I had first learned of this new computer technology a decade earlier when I'd encountered it as an illustrator at the Hughston Orthopaedic Clinic in Columbus, Georgia. We'd sometimes resorted to this very process of bone modeling to help surgeons plan their most demanding surgeries, repairing severe complex fractures. Then, when I first entered graduate school in forensic anthropology at the University of Tennessee, I tapped back into this amazing computer technology and worked up a research proposal for incorporating medical CT-scan technology into the traditional forensic practice of three-dimensional clay reconstruction. I was hoping to come up with a computer program that could reliably regenerate a person's face from the skull, combining the best of art and science. This was one of many times that my background in art and orthopedics and my work in anthropology would turn out to dovetail in unprecedented ways.

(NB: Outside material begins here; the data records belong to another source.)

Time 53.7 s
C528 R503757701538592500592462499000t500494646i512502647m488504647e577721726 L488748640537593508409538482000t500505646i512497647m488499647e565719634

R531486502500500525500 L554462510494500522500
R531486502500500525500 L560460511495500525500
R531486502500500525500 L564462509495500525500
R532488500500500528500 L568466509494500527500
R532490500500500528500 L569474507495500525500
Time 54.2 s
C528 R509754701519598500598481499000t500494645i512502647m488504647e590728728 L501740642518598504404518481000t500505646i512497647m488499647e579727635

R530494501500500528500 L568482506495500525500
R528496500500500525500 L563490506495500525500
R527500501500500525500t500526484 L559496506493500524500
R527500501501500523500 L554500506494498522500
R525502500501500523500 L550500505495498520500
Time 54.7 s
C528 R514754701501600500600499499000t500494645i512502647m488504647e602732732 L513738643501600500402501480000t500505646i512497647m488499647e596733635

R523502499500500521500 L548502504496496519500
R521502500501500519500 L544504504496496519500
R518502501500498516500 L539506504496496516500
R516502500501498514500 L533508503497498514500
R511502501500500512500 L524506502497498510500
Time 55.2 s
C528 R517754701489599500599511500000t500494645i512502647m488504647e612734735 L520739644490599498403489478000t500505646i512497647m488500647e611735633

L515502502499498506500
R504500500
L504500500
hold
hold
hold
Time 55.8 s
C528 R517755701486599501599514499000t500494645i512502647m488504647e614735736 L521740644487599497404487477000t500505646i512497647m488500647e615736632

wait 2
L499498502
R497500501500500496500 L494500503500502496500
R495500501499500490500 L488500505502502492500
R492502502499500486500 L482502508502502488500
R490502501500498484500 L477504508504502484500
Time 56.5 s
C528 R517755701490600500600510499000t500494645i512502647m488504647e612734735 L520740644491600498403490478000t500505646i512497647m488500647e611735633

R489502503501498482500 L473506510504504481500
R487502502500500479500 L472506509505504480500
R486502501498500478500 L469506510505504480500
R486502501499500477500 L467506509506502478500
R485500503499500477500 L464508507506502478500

I went on to develop the process and to present my preliminary research findings at several international conferences, sparking the interest of the FBI. That's how they'd known to recommend me to Joe: They knew that I'd be on the cutting edge of any technique concerning computer-generated faces and CT scans.
But Joe didn't know about any of that background. All he knew was that I was one more scientist who had the power either to take his investigation further or to shut it down once and for all. So he was a little cagey about bringing up the rapid prototyping issue at first. He just started by asking if I might be willing to produce a clay reconstruction of the victim's face.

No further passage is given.